Pioneer looks back and ahead to cable future

Pioneer Electronics, a cable set-top box company, celebrated its historic past and previewed its future last week at the Western Show in Anaheim, Calif.

For the future, the company introduced its new Voyager 3510HD high- definition set-top box that enables cable subscribers to decode a variety of the HDTV formats. Working with analog, digital, and HDTV broadcasts. the Voyager 3510HD offers aspect ratio control, graphics over HD video, DVI (HDCP) and a host of other connections, flexible memory configurations up to 32 MB of SDRAM memory and a built-in ATSC (Advanced Television Systems Committee) digital decoder.

The unit has video outputs that can pass native 1080i signals (1,080 lines of resolution) to a video display, or down-convert those signals based on display limitations.

Pioneer also used the cable show to celebrate the 25th anniversary of Qube, the cable industry's first deployed interactive set-top box.
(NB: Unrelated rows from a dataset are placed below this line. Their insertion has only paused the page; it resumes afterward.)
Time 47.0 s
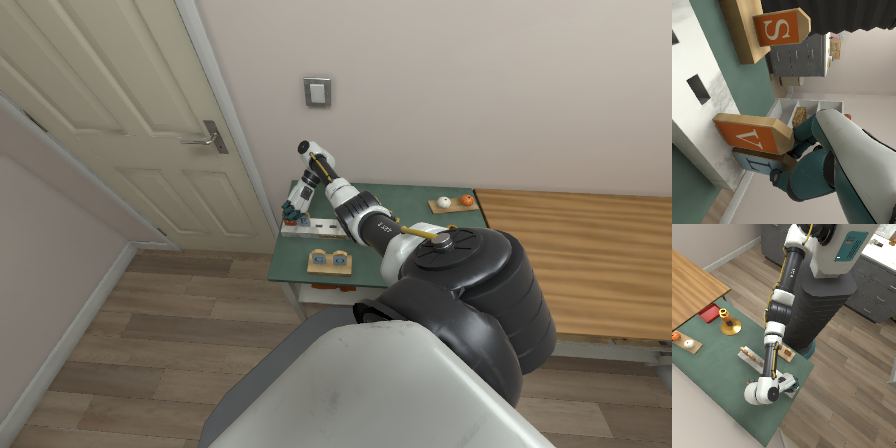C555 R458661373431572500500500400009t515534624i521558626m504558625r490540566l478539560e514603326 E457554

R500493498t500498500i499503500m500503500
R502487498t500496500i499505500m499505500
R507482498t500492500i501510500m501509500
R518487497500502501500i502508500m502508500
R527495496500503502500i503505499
More than a quarter century ago, Warner Communications commissioned Pioneer to design and build the world's first commercial interactive TV service, which opened for business on December 1, 1977 in Columbus, Ohio.

Initially operated out of a remodeled appliance store, Qube offered a then unprecedented 30 channels of television divided equally between 10 broadcast TV channels, 10 premium and pay-per-view channels and 10 channels with original interactive programming.

The idea for Qube came from Steve Ross, president of Warner Communications, who was staying at the Otani Hotel in Tokyo in 1975. He'd been impressed by the hotel's closed circuit interactive TV system, which had been built by Pioneer Electronics in Japan, so he asked Pioneer to develop a similar system for cable in the United States.

Pioneer was responsible for turning Ross' vision of interactive television into a technical reality. It became the company's entry into the cable TV business.